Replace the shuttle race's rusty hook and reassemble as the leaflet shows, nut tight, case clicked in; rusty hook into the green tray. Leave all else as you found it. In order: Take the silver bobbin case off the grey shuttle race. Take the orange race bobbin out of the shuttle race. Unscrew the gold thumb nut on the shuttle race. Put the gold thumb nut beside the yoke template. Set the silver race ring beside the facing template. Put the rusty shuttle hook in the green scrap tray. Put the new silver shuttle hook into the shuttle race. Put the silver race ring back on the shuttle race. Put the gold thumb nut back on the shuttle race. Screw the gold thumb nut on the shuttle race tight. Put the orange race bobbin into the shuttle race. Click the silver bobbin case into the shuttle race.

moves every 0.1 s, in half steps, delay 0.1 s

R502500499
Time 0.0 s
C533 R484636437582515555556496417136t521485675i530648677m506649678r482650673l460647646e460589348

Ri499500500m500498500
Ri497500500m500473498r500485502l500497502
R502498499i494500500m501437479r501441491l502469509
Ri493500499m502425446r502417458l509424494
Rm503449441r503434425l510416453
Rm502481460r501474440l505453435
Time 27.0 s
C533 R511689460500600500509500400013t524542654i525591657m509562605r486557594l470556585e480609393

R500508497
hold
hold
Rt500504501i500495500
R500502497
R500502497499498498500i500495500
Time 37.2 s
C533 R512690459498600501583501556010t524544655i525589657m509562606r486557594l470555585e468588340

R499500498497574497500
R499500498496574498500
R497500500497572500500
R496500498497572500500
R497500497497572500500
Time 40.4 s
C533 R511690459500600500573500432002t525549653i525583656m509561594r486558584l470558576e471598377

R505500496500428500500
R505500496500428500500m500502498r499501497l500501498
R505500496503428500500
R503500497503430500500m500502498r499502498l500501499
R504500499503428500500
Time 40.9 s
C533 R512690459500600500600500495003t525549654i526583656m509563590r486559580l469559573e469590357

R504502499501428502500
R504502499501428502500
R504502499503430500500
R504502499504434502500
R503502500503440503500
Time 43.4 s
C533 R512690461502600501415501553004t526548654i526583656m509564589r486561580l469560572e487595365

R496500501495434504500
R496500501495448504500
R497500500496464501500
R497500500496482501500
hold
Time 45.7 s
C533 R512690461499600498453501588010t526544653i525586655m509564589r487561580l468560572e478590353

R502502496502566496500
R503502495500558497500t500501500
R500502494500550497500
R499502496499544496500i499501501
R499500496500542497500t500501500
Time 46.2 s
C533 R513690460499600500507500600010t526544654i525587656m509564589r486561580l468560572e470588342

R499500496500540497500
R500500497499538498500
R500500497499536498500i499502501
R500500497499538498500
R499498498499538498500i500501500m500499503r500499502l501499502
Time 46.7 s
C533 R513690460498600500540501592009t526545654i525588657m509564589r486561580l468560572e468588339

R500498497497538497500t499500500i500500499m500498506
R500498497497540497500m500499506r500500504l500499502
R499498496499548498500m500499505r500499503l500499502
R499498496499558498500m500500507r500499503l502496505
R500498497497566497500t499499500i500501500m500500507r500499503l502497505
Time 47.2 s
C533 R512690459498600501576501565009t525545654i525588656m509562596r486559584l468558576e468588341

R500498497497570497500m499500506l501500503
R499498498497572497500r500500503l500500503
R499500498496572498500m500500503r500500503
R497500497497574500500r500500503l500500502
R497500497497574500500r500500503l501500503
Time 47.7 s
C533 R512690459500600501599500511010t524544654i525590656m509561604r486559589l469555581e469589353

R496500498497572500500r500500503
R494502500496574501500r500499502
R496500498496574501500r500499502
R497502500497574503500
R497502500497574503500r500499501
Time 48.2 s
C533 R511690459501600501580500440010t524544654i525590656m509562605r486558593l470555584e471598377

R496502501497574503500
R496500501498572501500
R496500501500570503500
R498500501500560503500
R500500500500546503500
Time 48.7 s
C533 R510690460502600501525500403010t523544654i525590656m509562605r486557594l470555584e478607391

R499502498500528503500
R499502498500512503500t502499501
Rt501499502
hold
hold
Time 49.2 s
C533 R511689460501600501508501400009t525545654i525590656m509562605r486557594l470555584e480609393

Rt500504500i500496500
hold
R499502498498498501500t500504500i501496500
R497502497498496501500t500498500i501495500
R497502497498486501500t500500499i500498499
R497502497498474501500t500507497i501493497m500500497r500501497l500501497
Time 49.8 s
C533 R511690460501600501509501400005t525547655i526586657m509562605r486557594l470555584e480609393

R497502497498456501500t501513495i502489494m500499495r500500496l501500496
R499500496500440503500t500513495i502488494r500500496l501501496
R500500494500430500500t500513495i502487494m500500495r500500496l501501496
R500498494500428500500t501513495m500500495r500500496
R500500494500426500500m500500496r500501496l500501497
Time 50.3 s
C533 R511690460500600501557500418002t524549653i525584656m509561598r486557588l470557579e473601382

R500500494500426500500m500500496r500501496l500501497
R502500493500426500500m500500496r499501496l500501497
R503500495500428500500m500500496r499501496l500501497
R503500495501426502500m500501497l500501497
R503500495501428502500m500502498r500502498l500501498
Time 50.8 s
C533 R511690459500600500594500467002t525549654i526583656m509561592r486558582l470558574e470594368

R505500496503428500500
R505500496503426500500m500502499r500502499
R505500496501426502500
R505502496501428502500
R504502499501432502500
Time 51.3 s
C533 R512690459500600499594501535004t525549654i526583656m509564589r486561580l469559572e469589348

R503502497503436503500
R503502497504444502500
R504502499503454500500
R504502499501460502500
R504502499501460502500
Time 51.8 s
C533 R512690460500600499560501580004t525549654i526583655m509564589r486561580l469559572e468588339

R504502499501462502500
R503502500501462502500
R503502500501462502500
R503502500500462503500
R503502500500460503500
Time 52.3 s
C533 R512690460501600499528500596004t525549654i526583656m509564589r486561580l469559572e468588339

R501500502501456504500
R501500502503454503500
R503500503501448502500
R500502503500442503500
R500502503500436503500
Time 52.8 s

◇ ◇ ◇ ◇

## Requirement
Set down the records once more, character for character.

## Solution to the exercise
Replace the shuttle race's rusty hook and reassemble as the leaflet shows, nut tight, case clicked in; rusty hook into the green tray. Leave all else as you found it. In order: Take the silver bobbin case off the grey shuttle race. Take the orange race bobbin out of the shuttle race. Unscrew the gold thumb nut on the shuttle race. Put the gold thumb nut beside the yoke template. Set the silver race ring beside the facing template. Put the rusty shuttle hook in the green scrap tray. Put the new silver shuttle hook into the shuttle race. Put the silver race ring back on the shuttle race. Put the gold thumb nut back on the shuttle race. Screw the gold thumb nut on the shuttle race tight. Put the orange race bobbin into the shuttle race. Click the silver bobbin case into the shuttle race.

moves every 0.1 s, in half steps, delay 0.1 s

R502500499
Time 0.0 s
C533 R484636437582515555556496417136t521485675i530648677m506649678r482650673l460647646e460589348

Ri499500500m500498500
Ri497500500m500473498r500485502l500497502
R502498499i494500500m501437479r501441491l502469509
Ri493500499m502425446r502417458l509424494
Rm503449441r503434425l510416453
Rm502481460r501474440l505453435
Time 27.0 s
C533 R511689460500600500509500400013t524542654i525591657m509562605r486557594l470556585e480609393

R500508497
hold
hold
Rt500504501i500495500
R500502497
R500502497499498498500i500495500
Time 37.2 s
C533 R512690459498600501583501556010t524544655i525589657m509562606r486557594l470555585e468588340

R499500498497574497500
R499500498496574498500
R497500500497572500500
R496500498497572500500
R497500497497572500500
Time 40.4 s
C533 R511690459500600500573500432002t525549653i525583656m509561594r486558584l470558576e471598377

R505500496500428500500
R505500496500428500500m500502498r499501497l500501498
R505500496503428500500
R503500497503430500500m500502498r499502498l500501499
R504500499503428500500
Time 40.9 s
C533 R512690459500600500600500495003t525549654i526583656m509563590r486559580l469559573e469590357

R504502499501428502500
R504502499501428502500
R504502499503430500500
R504502499504434502500
R503502500503440503500
Time 43.4 s
C533 R512690461502600501415501553004t526548654i526583656m509564589r486561580l469560572e487595365

R496500501495434504500
R496500501495448504500
R497500500496464501500
R497500500496482501500
hold
Time 45.7 s
C533 R512690461499600498453501588010t526544653i525586655m509564589r487561580l468560572e478590353

R502502496502566496500
R503502495500558497500t500501500
R500502494500550497500
R499502496499544496500i499501501
R499500496500542497500t500501500
Time 46.2 s
C533 R513690460499600500507500600010t526544654i525587656m509564589r486561580l468560572e470588342

R499500496500540497500
R500500497499538498500
R500500497499536498500i499502501
R500500497499538498500
R499498498499538498500i500501500m500499503r500499502l501499502
Time 46.7 s
C533 R513690460498600500540501592009t526545654i525588657m509564589r486561580l468560572e468588339

R500498497497538497500t499500500i500500499m500498506
R500498497497540497500m500499506r500500504l500499502
R499498496499548498500m500499505r500499503l500499502
R499498496499558498500m500500507r500499503l502496505
R500498497497566497500t499499500i500501500m500500507r500499503l502497505
Time 47.2 s
C533 R512690459498600501576501565009t525545654i525588656m509562596r486559584l468558576e468588341

R500498497497570497500m499500506l501500503
R499498498497572497500r500500503l500500503
R499500498496572498500m500500503r500500503
R497500497497574500500r500500503l500500502
R497500497497574500500r500500503l501500503
Time 47.7 s
C533 R512690459500600501599500511010t524544654i525590656m509561604r486559589l469555581e469589353

R496500498497572500500r500500503
R494502500496574501500r500499502
R496500498496574501500r500499502
R497502500497574503500
R497502500497574503500r500499501
Time 48.2 s
C533 R511690459501600501580500440010t524544654i525590656m509562605r486558593l470555584e471598377

R496502501497574503500
R496500501498572501500
R496500501500570503500
R498500501500560503500
R500500500500546503500
Time 48.7 s
C533 R510690460502600501525500403010t523544654i525590656m509562605r486557594l470555584e478607391

R499502498500528503500
R499502498500512503500t502499501
Rt501499502
hold
hold
Time 49.2 s
C533 R511689460501600501508501400009t525545654i525590656m509562605r486557594l470555584e480609393

Rt500504500i500496500
hold
R499502498498498501500t500504500i501496500
R497502497498496501500t500498500i501495500
R497502497498486501500t500500499i500498499
R497502497498474501500t500507497i501493497m500500497r500501497l500501497
Time 49.8 s
C533 R511690460501600501509501400005t525547655i526586657m509562605r486557594l470555584e480609393

R497502497498456501500t501513495i502489494m500499495r500500496l501500496
R499500496500440503500t500513495i502488494r500500496l501501496
R500500494500430500500t500513495i502487494m500500495r500500496l501501496
R500498494500428500500t501513495m500500495r500500496
R500500494500426500500m500500496r500501496l500501497
Time 50.3 s
C533 R511690460500600501557500418002t524549653i525584656m509561598r486557588l470557579e473601382

R500500494500426500500m500500496r500501496l500501497
R502500493500426500500m500500496r499501496l500501497
R503500495500428500500m500500496r499501496l500501497
R503500495501426502500m500501497l500501497
R503500495501428502500m500502498r500502498l500501498
Time 50.8 s
C533 R511690459500600500594500467002t525549654i526583656m509561592r486558582l470558574e470594368

R505500496503428500500
R505500496503426500500m500502499r500502499
R505500496501426502500
R505502496501428502500
R504502499501432502500
Time 51.3 s
C533 R512690459500600499594501535004t525549654i526583656m509564589r486561580l469559572e469589348

R503502497503436503500
R503502497504444502500
R504502499503454500500
R504502499501460502500
R504502499501460502500
Time 51.8 s
C533 R512690460500600499560501580004t525549654i526583655m509564589r486561580l469559572e468588339

R504502499501462502500
R503502500501462502500
R503502500501462502500
R503502500500462503500
R503502500500460503500
Time 52.3 s
C533 R512690460501600499528500596004t525549654i526583656m509564589r486561580l469559572e468588339

R501500502501456504500
R501500502503454503500
R503500503501448502500
R500502503500442503500
R500502503500436503500
Time 52.8 s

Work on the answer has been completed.